The statistics are bogus, said David Bernstein, spokesman
for Handgun Control Inc.
The numbers come from studies done by Gary Kleck of Florida
State University and from author John R. Lott Jr. The
studies have been criticized by other academics and
statisticians.
"It's the two people they parade out every time they want to
make a statistical argument," Bernstein said. "It's all
bogus statistics."
The Kleck study, done in 1993, concluded that 2.5 million
violent crimes -- 400,000 of them homicides -- are prevented
each year because citizens are armed. If he is right, that
would mean that homicides are prevented by armed citizens
four times more often than criminals commit them, and that
doesn't make sense, said Bernstein.
As for Lott's frequently cited study that concluded crime
rates fell 8 percent to 15 percent when changes in laws
allowed citizens to carry concealed weapons, it was
"debunked as fatally flawed by literally hundreds of
academics," said Bernstein.
Even Kleck wrote that Lott's conclusions could have resulted
from naturally declining crime rates coinciding with changes
in gun-carrying laws and changes in law-enforcement
techniques, according to Handgun Control.
Several speakers at yesterday's rally said, statistics
aside, they are opposed to any changes to current gun laws.
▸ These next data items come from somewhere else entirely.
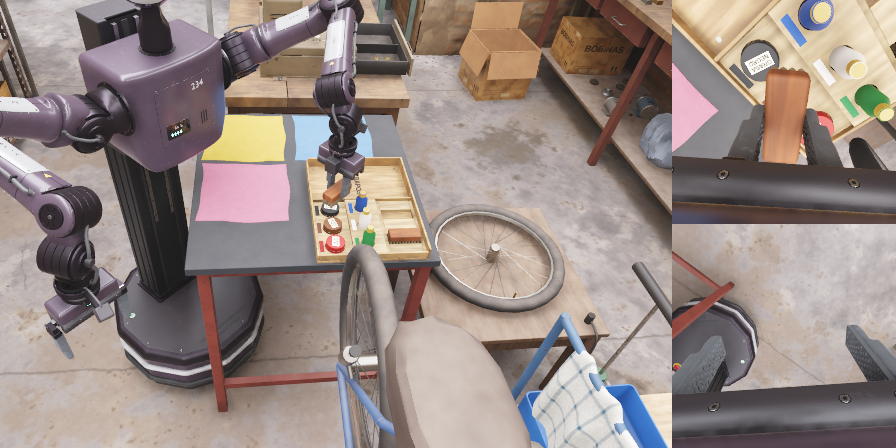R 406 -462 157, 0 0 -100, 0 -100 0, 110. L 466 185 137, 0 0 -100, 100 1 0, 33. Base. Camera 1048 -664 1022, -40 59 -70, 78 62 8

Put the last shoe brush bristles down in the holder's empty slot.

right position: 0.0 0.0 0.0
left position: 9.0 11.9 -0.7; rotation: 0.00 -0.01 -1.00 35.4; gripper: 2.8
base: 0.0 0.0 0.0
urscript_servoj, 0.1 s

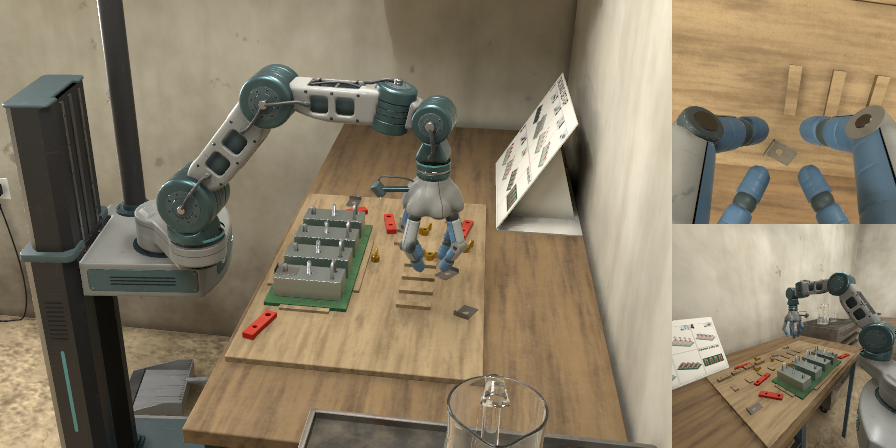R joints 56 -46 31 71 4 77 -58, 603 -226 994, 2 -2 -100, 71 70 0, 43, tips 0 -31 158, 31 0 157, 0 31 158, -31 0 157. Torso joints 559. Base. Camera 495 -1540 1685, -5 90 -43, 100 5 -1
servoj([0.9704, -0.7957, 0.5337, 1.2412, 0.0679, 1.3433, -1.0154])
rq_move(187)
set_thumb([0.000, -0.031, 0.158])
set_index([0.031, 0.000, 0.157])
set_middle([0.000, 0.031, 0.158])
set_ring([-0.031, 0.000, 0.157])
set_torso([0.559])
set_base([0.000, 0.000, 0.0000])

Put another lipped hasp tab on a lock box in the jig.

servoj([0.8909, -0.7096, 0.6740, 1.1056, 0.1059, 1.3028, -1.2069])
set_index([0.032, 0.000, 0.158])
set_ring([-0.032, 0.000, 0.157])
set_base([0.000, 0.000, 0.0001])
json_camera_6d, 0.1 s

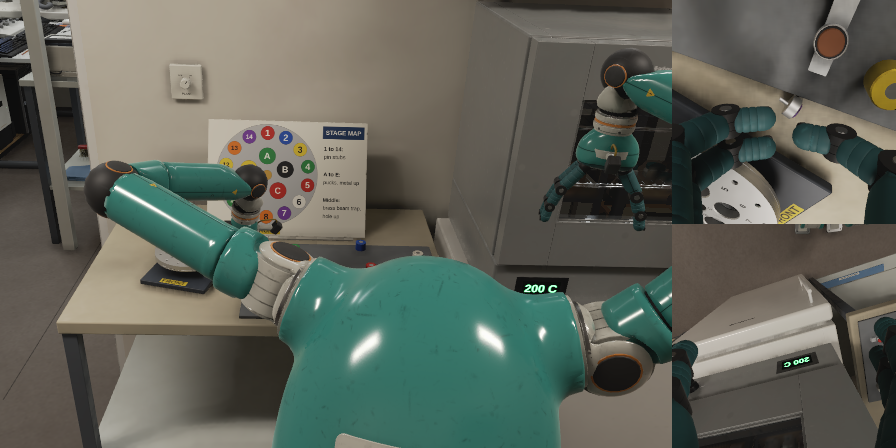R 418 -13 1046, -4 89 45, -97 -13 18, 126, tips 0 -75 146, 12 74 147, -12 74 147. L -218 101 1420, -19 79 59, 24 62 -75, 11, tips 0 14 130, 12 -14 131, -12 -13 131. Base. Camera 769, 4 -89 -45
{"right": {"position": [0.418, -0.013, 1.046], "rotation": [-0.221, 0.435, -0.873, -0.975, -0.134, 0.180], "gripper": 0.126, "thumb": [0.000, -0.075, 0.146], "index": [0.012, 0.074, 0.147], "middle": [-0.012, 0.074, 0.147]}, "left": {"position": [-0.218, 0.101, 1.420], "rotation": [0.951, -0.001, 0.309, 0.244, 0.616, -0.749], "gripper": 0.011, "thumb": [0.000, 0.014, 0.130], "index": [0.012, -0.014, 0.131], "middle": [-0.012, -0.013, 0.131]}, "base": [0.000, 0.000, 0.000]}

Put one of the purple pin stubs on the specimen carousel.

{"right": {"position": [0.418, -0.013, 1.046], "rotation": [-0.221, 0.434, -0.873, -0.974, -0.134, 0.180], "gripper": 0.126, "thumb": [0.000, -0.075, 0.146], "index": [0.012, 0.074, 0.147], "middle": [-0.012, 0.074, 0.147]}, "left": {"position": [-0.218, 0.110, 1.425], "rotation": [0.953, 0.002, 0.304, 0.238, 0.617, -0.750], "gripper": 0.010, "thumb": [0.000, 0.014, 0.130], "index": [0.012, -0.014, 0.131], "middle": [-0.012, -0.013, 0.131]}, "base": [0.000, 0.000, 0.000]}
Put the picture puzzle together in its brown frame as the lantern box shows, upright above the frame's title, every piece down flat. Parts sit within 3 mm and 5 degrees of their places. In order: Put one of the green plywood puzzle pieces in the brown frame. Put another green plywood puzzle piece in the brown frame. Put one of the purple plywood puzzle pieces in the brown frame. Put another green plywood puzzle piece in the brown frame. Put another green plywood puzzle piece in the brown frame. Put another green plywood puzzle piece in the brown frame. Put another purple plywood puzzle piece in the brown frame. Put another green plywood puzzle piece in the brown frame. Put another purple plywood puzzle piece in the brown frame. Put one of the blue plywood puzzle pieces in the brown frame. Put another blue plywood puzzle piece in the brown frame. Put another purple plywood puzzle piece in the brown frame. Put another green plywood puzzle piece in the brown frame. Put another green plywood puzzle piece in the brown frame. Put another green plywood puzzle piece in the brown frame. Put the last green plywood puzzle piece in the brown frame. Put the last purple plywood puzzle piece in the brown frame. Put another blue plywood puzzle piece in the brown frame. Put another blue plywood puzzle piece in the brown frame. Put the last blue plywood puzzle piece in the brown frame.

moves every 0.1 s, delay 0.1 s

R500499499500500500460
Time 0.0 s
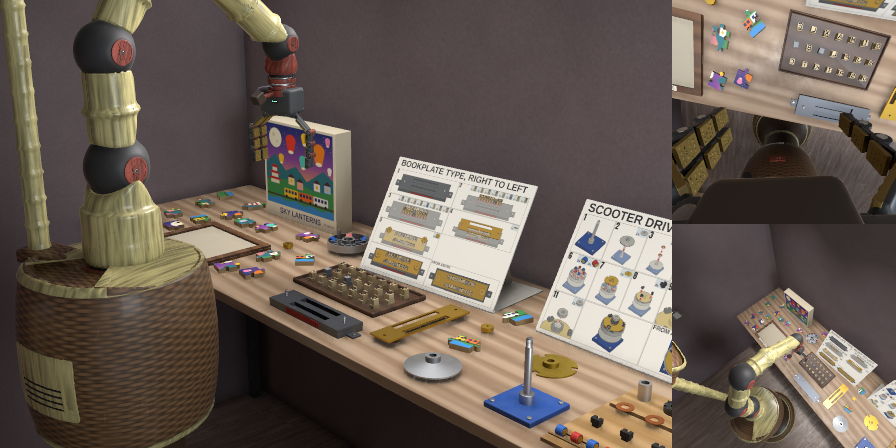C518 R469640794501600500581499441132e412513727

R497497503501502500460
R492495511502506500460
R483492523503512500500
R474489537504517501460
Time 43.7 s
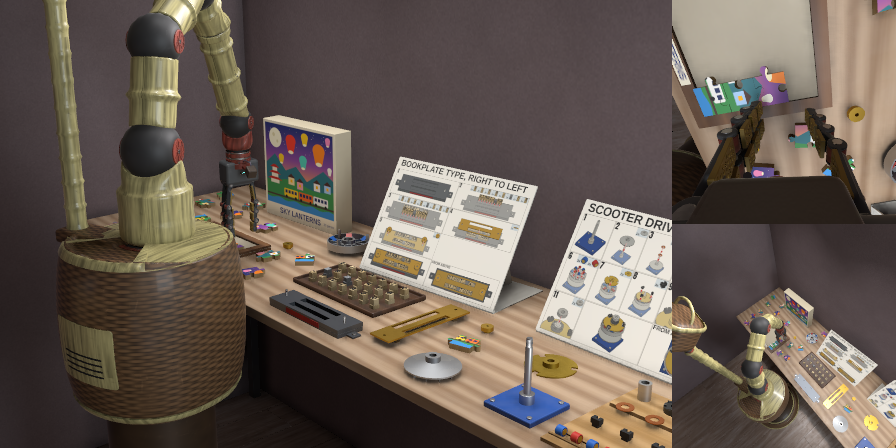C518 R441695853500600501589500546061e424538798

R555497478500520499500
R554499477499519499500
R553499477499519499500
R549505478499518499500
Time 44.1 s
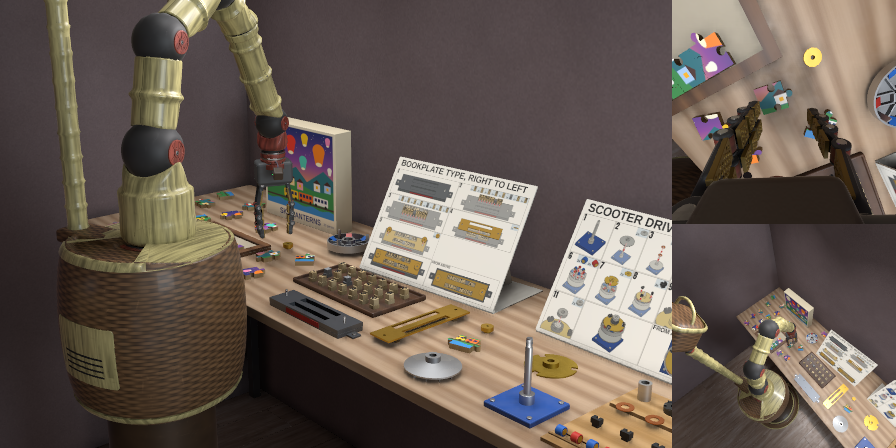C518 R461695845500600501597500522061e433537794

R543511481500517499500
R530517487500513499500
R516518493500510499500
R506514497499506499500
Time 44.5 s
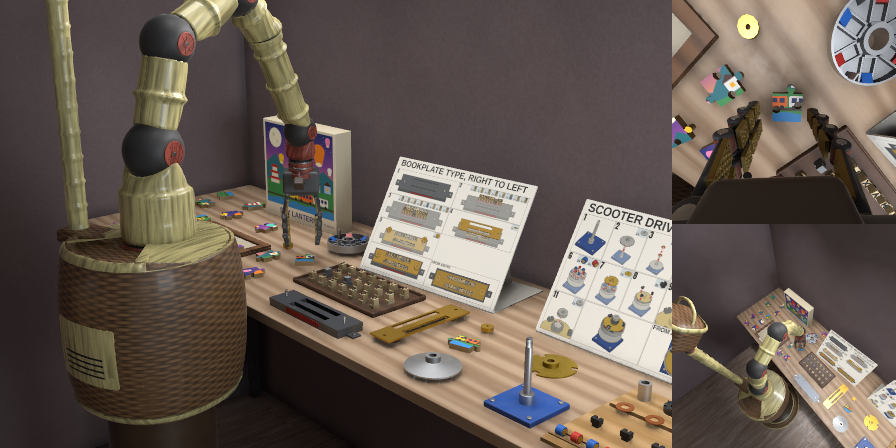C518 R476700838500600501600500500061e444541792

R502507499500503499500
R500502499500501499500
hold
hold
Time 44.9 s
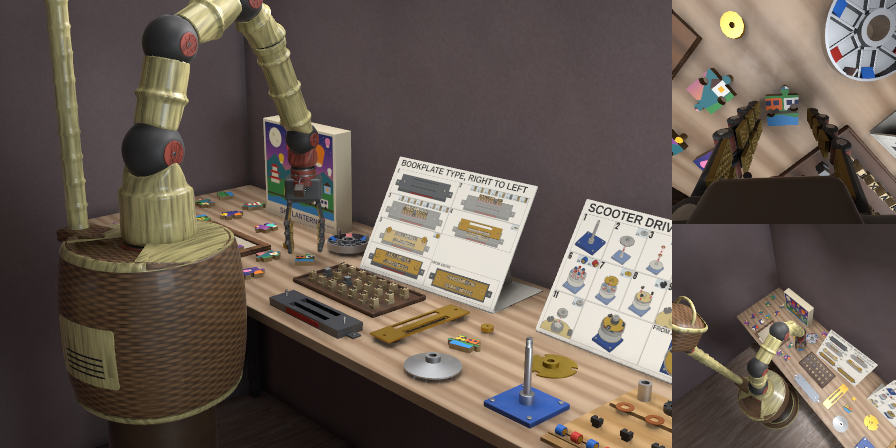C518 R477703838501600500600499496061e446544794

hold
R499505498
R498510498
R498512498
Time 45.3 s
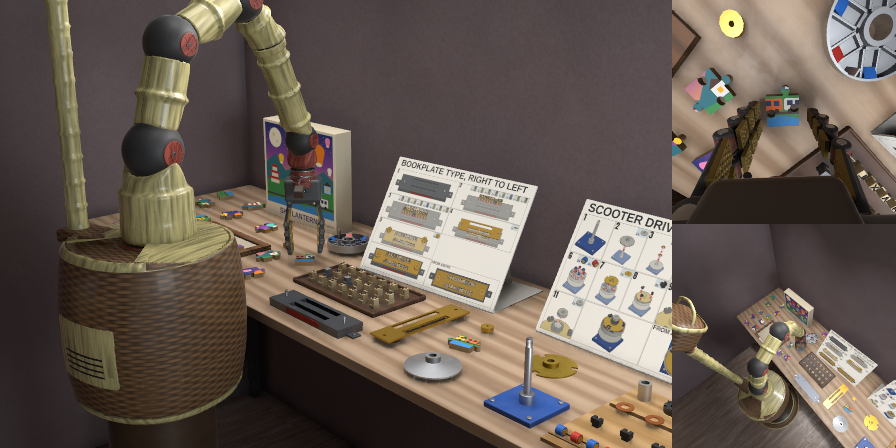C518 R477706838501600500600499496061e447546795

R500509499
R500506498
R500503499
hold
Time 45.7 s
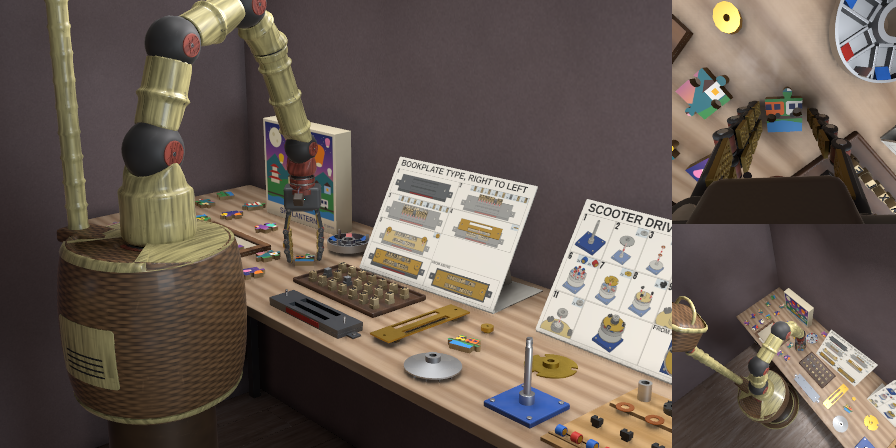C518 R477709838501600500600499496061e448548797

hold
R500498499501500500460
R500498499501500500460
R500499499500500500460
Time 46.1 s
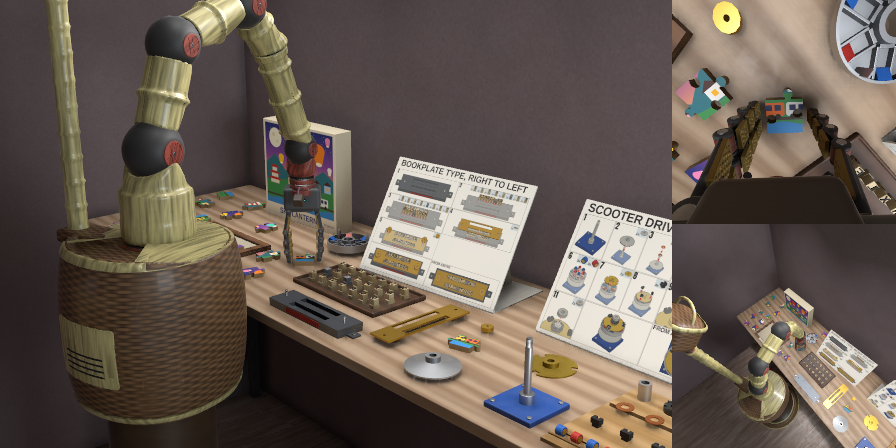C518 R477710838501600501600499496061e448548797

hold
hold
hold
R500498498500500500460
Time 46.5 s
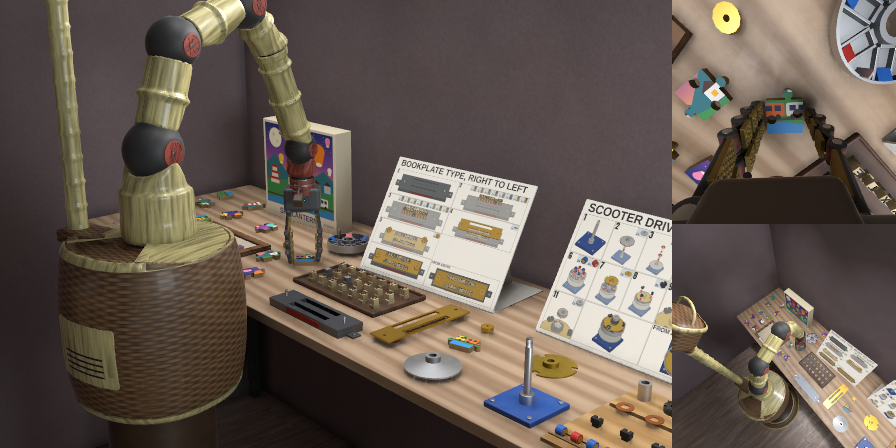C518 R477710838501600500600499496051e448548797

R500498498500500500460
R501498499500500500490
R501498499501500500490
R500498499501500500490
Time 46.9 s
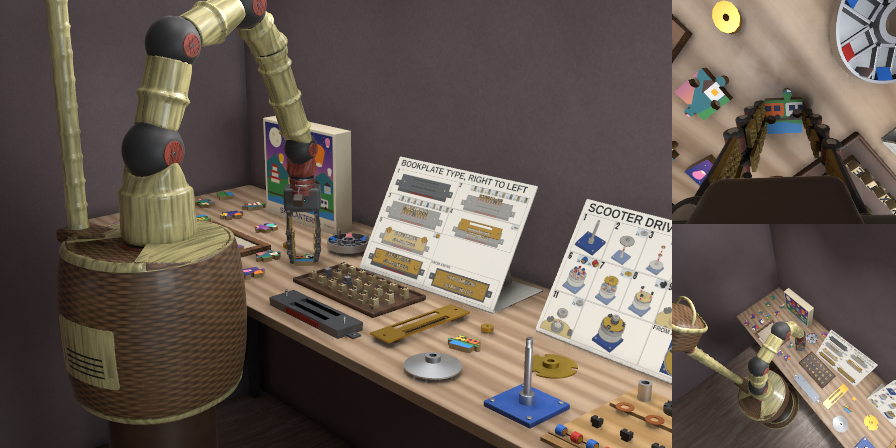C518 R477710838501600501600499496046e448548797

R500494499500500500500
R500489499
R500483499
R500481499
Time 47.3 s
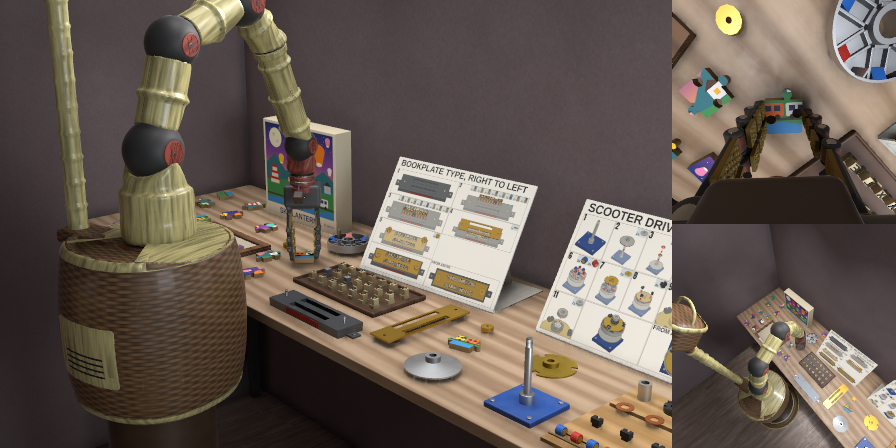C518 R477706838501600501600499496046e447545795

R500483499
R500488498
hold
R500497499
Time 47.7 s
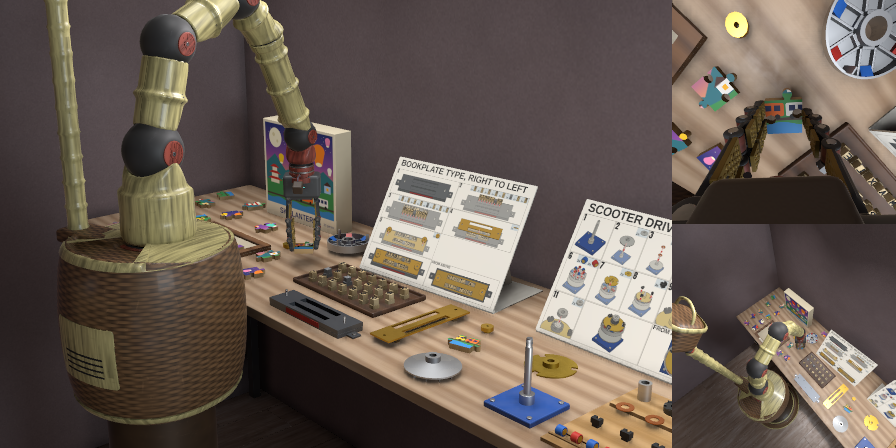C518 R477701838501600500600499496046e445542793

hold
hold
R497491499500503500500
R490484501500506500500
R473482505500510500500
There currently are no gun regulation laws pending before
the state Legislature.
Laws to force gun manufacturers to design guns that show
when they are loaded or allow only their owners to use them,
or that mandate trigger locks be sold with guns, are
technological solutions to a problem that doesn't exist,
said Maria Heil, national press coordinator for the Second
Amendment Sisters.
"Technology can fail," she said.
Trigger locks would make a gun "completely useless" in the
event of a home invasion, she said.
Any move to tighten trigger pulls on guns, so that children
could not as easily discharge weapons accidentally, is
"discriminatory" against women and the elderly who may not
have the necessary strength to use such a weapon, she added.
"We have to continue with our fight," she said. "There is
not a gun violence epidemic. There is a violence epidemic."